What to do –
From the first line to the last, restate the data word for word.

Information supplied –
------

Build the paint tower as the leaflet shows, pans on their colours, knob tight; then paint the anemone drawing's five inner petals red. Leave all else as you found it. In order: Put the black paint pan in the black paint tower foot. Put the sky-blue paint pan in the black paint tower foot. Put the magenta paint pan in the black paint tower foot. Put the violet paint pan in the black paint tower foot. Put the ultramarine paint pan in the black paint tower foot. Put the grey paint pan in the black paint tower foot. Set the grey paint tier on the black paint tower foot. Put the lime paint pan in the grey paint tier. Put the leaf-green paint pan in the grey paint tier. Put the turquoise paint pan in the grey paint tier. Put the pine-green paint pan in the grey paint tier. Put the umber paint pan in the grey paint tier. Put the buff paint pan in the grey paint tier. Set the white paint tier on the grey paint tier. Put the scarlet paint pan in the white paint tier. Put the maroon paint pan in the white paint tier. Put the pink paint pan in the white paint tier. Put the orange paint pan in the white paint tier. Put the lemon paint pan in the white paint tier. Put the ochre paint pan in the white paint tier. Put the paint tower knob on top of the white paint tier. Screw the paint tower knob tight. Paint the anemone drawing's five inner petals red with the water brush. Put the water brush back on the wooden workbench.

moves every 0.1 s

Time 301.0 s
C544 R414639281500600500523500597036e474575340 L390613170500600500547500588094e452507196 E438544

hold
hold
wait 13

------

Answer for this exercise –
Build the paint tower as the leaflet shows, pans on their colours, knob tight; then paint the anemone drawing's five inner petals red. Leave all else as you found it. In order: Put the black paint pan in the black paint tower foot. Put the sky-blue paint pan in the black paint tower foot. Put the magenta paint pan in the black paint tower foot. Put the violet paint pan in the black paint tower foot. Put the ultramarine paint pan in the black paint tower foot. Put the grey paint pan in the black paint tower foot. Set the grey paint tier on the black paint tower foot. Put the lime paint pan in the grey paint tier. Put the leaf-green paint pan in the grey paint tier. Put the turquoise paint pan in the grey paint tier. Put the pine-green paint pan in the grey paint tier. Put the umber paint pan in the grey paint tier. Put the buff paint pan in the grey paint tier. Set the white paint tier on the grey paint tier. Put the scarlet paint pan in the white paint tier. Put the maroon paint pan in the white paint tier. Put the pink paint pan in the white paint tier. Put the orange paint pan in the white paint tier. Put the lemon paint pan in the white paint tier. Put the ochre paint pan in the white paint tier. Put the paint tower knob on top of the white paint tier. Screw the paint tower knob tight. Paint the anemone drawing's five inner petals red with the water brush. Put the water brush back on the wooden workbench.

moves every 0.1 s

Time 301.0 s
C544 R414639281500600500523500597036e474575340 L390613170500600500547500588094e452507196 E438544

hold
hold
wait 13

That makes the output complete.